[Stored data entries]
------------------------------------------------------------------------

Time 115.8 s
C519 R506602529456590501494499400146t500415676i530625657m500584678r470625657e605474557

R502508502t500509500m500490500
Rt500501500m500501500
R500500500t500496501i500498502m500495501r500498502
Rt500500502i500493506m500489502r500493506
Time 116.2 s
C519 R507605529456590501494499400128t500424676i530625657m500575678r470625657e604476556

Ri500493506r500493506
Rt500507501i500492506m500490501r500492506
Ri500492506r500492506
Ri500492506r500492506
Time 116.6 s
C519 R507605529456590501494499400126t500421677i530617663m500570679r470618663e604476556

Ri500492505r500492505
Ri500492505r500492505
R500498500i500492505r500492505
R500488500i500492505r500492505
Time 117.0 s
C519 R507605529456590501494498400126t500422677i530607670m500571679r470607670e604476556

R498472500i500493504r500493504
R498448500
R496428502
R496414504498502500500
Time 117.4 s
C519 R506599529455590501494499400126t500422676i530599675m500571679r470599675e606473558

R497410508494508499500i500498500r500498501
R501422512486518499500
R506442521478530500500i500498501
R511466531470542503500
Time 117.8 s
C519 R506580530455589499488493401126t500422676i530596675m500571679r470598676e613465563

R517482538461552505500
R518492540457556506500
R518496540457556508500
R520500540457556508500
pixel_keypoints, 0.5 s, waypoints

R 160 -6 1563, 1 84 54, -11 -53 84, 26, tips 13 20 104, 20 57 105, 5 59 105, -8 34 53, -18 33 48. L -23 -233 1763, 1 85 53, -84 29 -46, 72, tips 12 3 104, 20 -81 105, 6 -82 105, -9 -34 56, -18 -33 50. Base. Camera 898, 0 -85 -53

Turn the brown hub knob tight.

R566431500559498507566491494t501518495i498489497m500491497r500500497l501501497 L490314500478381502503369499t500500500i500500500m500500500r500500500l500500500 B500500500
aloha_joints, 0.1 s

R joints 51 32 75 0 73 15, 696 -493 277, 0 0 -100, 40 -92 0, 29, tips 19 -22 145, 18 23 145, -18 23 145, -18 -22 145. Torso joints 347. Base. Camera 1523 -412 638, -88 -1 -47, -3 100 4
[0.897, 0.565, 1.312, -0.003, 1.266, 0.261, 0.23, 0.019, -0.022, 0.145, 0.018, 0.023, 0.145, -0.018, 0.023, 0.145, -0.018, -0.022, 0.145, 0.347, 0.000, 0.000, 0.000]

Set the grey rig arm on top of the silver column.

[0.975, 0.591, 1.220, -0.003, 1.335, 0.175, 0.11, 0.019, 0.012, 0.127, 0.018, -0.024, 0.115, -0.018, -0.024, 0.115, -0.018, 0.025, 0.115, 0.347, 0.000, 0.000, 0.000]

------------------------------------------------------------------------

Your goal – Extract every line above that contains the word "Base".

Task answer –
R 160 -6 1563, 1 84 54, -11 -53 84, 26, tips 13 20 104, 20 57 105, 5 59 105, -8 34 53, -18 33 48. L -23 -233 1763, 1 85 53, -84 29 -46, 72, tips 12 3 104, 20 -81 105, 6 -82 105, -9 -34 56, -18 -33 50. Base. Camera 898, 0 -85 -53
R joints 51 32 75 0 73 15, 696 -493 277, 0 0 -100, 40 -92 0, 29, tips 19 -22 145, 18 23 145, -18 23 145, -18 -22 145. Torso joints 347. Base. Camera 1523 -412 638, -88 -1 -47, -3 100 4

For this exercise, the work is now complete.